Composing arbitrarily many maps in Haskell

How is it possible to compose n maps in Haskell? I've tried doing it recursively:

composeMap 0 f = (\x -> x)
composeMap n f = (.) f (composeMap (n-1) f)

And iteratively:

composeMap' n k f g =
  if n == k then g
            else composeMap' n (k+1) f (f . g)

composeMap n f = composeMap' n 0 f (\x -> x)

But to no avail. Haskell thinks I am constructing an infinite type. This is obviously false as the function defined is finite for any n >= 0.

Any suggestions?

Some have posted solutions treating f as having the following type signature:

f :: a -> a

However, I want this to work for f s.t. f is polymorphic in the following way:

f :: a -> a'
f :: a' -> a''

In particular, I want a function that works for the function map, with possible type signatures:

map :: (a -> b) -> [a] -> [b]
map (polymorphic) :: ([a] -> [b]) -> [[a]] -> [[b]]

The function compiles perfectly fine, but Haskell infers the following type signature, which is not what I want:

composeMap'' :: Int -> (b -> b) -> b -> b

I've even tried wrapping map in a monad, but Haskell still thinks I'm constructing an infinite type:

composeMap n f = foldl (>>=) f (replicate n (\x -> return (map x))) 

Edit: I got what I want with the following template Haskell code.

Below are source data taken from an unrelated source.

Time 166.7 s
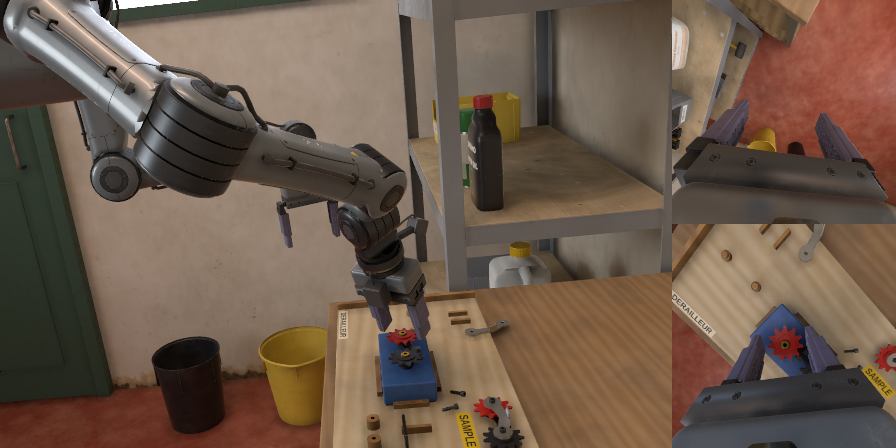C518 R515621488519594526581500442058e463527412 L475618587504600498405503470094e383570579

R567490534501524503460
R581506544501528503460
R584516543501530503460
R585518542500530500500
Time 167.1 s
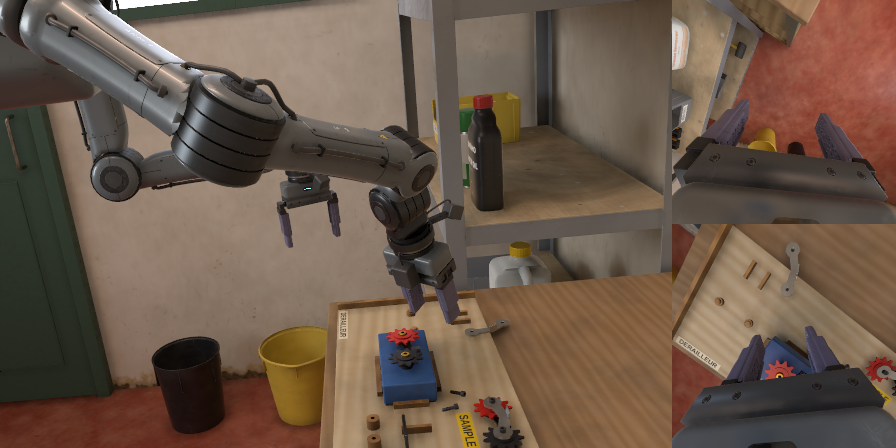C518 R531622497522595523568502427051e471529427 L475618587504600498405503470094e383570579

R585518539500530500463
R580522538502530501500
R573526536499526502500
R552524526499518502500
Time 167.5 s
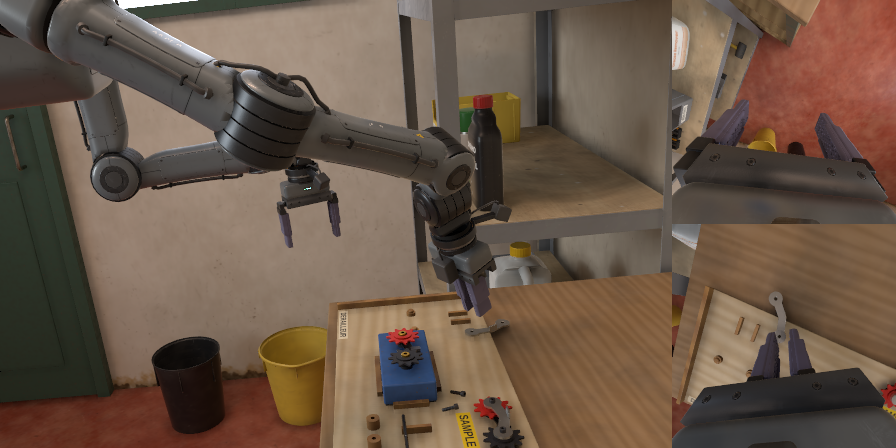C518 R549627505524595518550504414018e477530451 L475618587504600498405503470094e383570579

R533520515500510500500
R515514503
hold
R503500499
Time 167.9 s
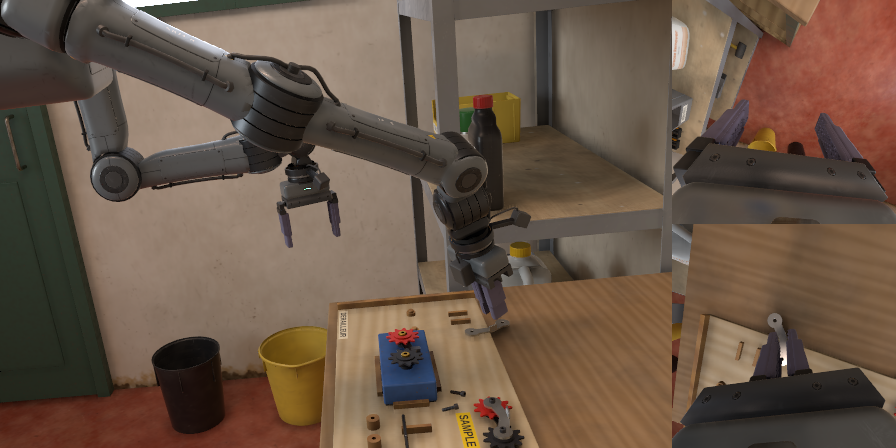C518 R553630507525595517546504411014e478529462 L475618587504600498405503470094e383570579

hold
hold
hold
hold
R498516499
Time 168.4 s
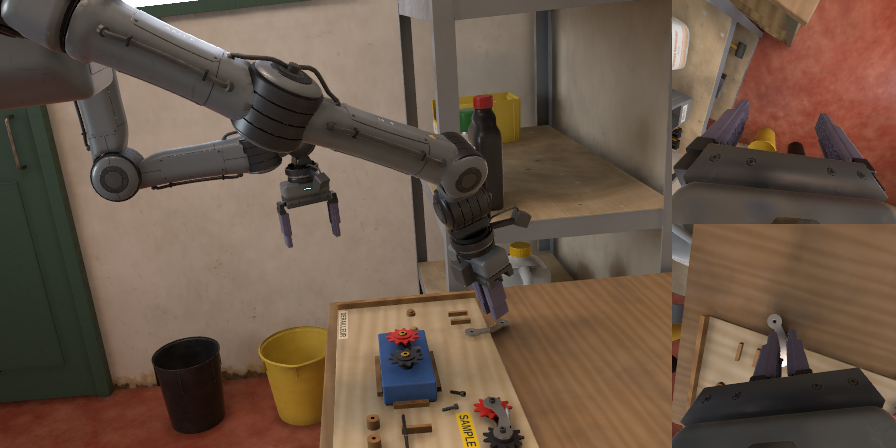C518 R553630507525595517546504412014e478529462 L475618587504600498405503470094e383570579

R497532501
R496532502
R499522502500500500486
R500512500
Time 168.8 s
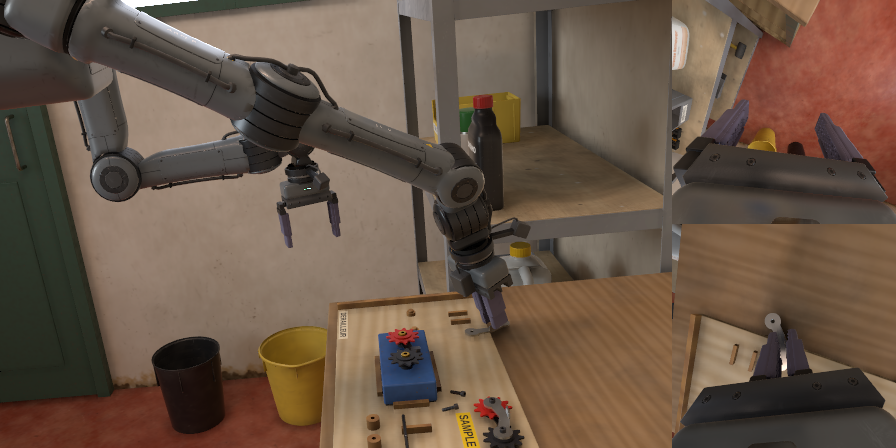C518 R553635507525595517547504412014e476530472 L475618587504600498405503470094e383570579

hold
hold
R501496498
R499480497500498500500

Pretty sweet.

This is for declaring the composed map functions:

composeMap :: Int -> Q Dec
composeMap n
  | n >= 1    = funD name [cl]
  | otherwise = fail "composeMap: argument n may not be <= 0"
  where
    name = mkName $ "map" ++ show n
    composeAll = foldl1 (\fs f -> [| $fs . $f |])
    funcs = replicate n [| map |]
    composedF = composeAll funcs
    cl = clause [] (normalB composedF) []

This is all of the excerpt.